Transitioning a Midwifery Business
When a midwife starts out practicing, last thing she is thinking about is retiring. Many midwives want to care for families until her back doesn’t allow her to bend for catching a baby anymore. Thinking in advance about how your midwifery practice will close, merge with another practice, or transition to another newer midwife is really importance to the established client load. Having women not left with no care provider or practice in area abruptly is really important for patient satisfaction and good outcomes.
Independent hospital birthing midwifery teams have a little bit easier time merging or transitioning their practice to another midwifery group. The birth location isn’t changing for women. With EMTALA, women will get someone to care for them whether midwife is available or not. Out of hospital birth practices need to support women in their homes and private birth center they created. If midwife retires, women will have a harder time finding that unique service versus another midwifery hospital birth practice.
There are Many Ways to End your Practice
You can talk about years in advance with another practice about negotiating a price for inventory and brand that has been created by your midwife business. Selling your practice has many legal dynamics to think about. Keeping things confidential so clients aren’t having anxiety about your retirement is really important.

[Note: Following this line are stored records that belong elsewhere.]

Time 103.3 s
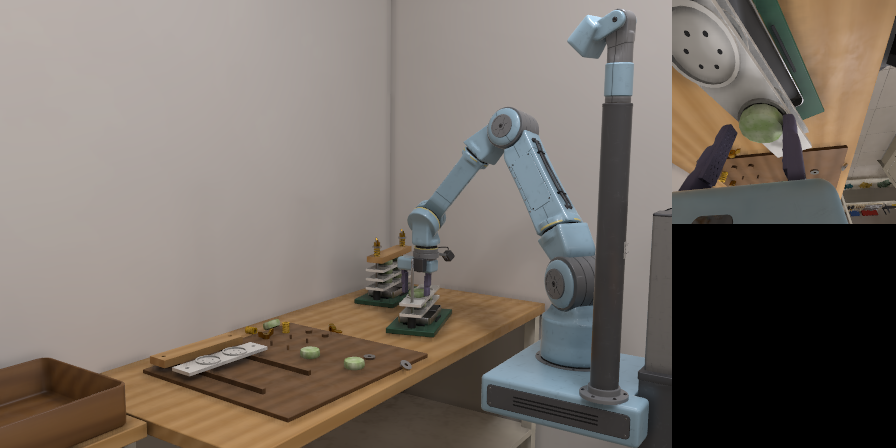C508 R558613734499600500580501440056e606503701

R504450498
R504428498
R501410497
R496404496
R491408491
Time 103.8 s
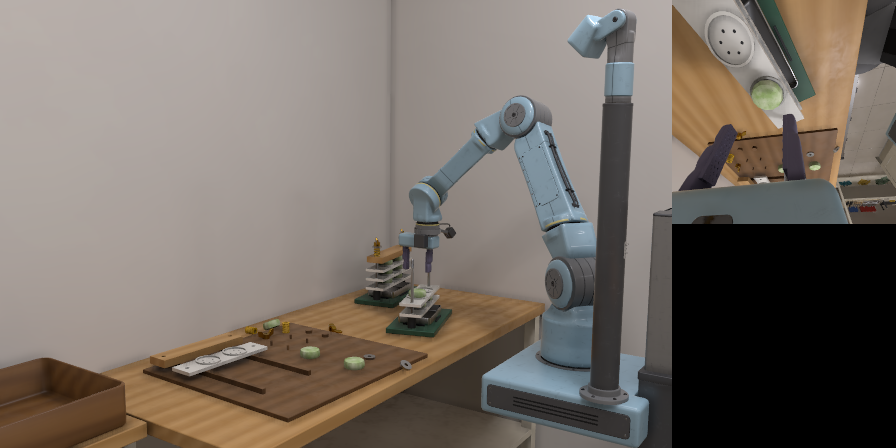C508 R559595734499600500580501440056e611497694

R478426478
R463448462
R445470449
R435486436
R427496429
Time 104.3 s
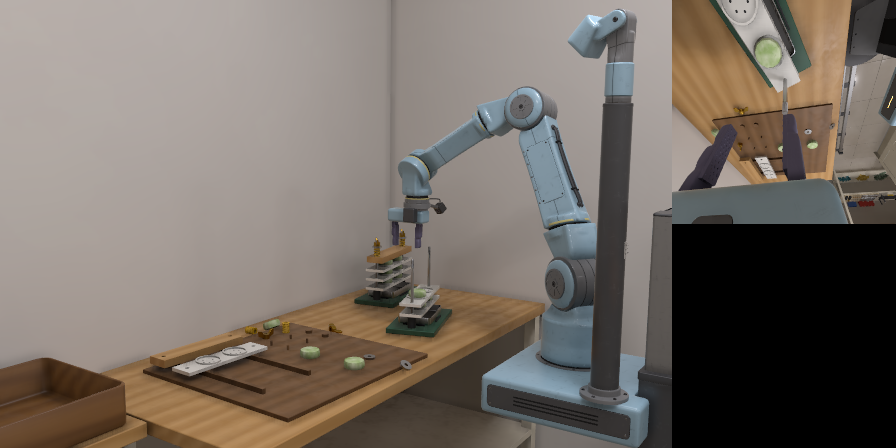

There are tax benefits to selling practice rights over time and partial orientation to business ownership to green midwife. If there is a three year mentorship to a new graduate midwife that will gradually increase care and business responsibilities, so past midwife owner can gradually decrease responsibilities going into retirement. Do a six month partner trial to see if there compatibility of personalities between midwives. Last thing someone wants in a legal binding low term relationship working side by side that neither can walk away from easily.
Hire an outsourced, professional company that appraises business for a living.

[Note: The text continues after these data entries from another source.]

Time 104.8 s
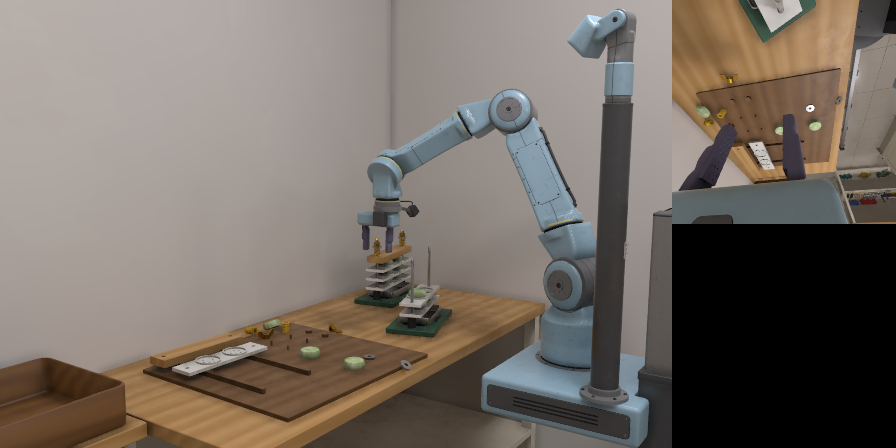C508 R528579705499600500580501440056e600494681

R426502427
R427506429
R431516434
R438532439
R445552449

It will be very different to put a quantifiable value for each client’s “business worth.” Most of the value will be in trade name in community and inventory accumulated over long period of time. There is tremendous value in not drudging through years of start up expenses when buying another midwife’s practice directly.
Have a legal team draft up proposal that has exit strategies and business plan timeline from smoothly transition from one midwife to another. You can always sell your practice completely at a certain date, but that is more difficult when care is given over an extended period like pregnancy. Women become very connected to their midwives and want to grow a relationship with new midwife taking over practice before part of the birth experience. Abrupt business transitions are much more sensitive with health care and direct patient care.
Searching for the right apprentice to train can speed up much of the transition time.
Her training to be a midwife can be in conjunction with taking over business responsibilities present. There wouldn’t be anything legal binding either direction, just clear expectations from beginning that seasoned midwife is only training someone seriously interested in toking over midwifery practice after midwifery training is completed.
There is the option to completely close a midwifery business, but have prior worked out relationships with local midwives that can accept the additional work load demands that will be created from your decision. Last thing a woman wants is to find out her midwife is retiring for last three births and there isn’t any other midwives available to do her home birth. Be proactive with business planning and your stress level and financial profits will benefit from ending your practice.